An agent is installed for the application.

Experience the feature

Alibaba Cloud Playground provides a demo environment where you can experience the main features of Cloud Monitor 2.0.

  1. Go to the Playground demo environment. The default workspace is o11y-demo-cn-hangzhou.

  2. In the navigation pane on the left, navigate to Application Center > Service Monitoring > Application Monitoring.

Filter traces

  1. Log on to the Cloud Monitor 2.0 console, and select a workspace. In the left navigation pane, choose Application Center > O&M and Monitoring > Application Monitoring.

  2. On the Application List page, click the name of the target application. Then, in the top navigation bar, click Trace Explorer.

  3. In the upper-right corner of the Trace Explorer page, select a time range that you want to query.

  4. Filter traces.

    • In the Quick Filter area on the left, filter traces by status, duration, application name, interface name, and host address.

      The filter conditions are displayed in the text box at the top of the page.

    • Click the text box at the top of the page. From the drop-down list, you can modify the filter conditions or set filter conditions for other dimensions.

    • You can also enter a query condition directly in the text box at the top. For more information about the query syntax, see Query syntax for Trace Explorer.

    • Note
      • Select an aggregation dimension to group the filtered data.

      • Click the 保存 icon to the right of the text box to save the current filter conditions.

      • Click Saved Views to the right of the text box to view saved filter conditions. You can then click a filter condition to quickly view the trace information that matches it.

Trace list

After you configure the filters, the Trace Explorer page displays the filtered trace information. This information includes a column chart of the number of calls and HTTP errors, a time-series curve of call latency, and the Span List and Trace List.

image

The following table describes the icons in the Status column of the list.

  • image: Indicates that the span status is Normal. This icon is displayed when the value of the statusCode field is 0 (not set) or 1 (Normal).

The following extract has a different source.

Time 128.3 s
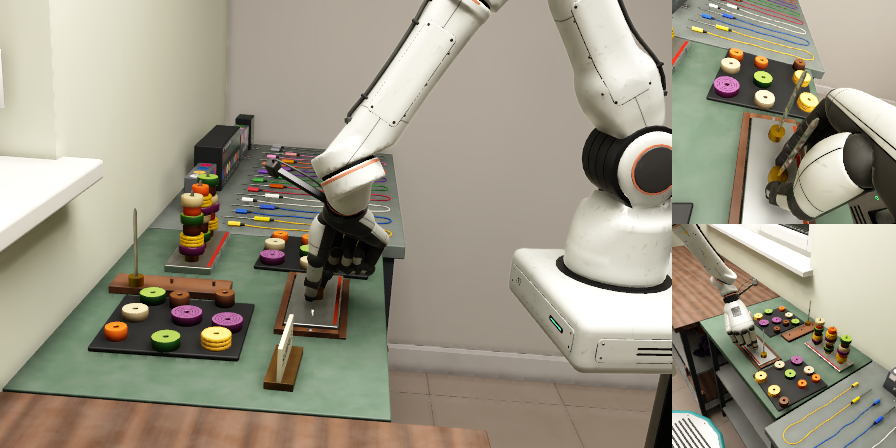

  • 2025-03-18_11-26-35: Indicates that the span status is Error. This icon is displayed when the value of the statusCode field is 2.

  • 2025-03-18_11-26-35: Indicates that the span contains an exception. This icon is displayed when the attributes.excep.ids field is not empty.

  • 2XX (green), 3XX (yellow), 4XX (orange), and 5XX (red): HTTP status codes. The status code is retrieved from the attributes.http.status_code or attributes.http.response.status_code field of the span. If a span contains these fields, the HTTP status code takes precedence over the Normal or Error status.

The following table describes the colored bars to the left of the TraceIds.

  • 60: Indicates that the statusCode of the span is 0.

  • 61: Indicates that the statusCode of the span is 1.

  • 59: Indicates that the statusCode of the span is 2.

In the Span List and Trace List areas, you can perform the following operations:

  • Click the TraceId of a trace or click Details in the Actions column to view the trace details and topology. For more information, see Trace details.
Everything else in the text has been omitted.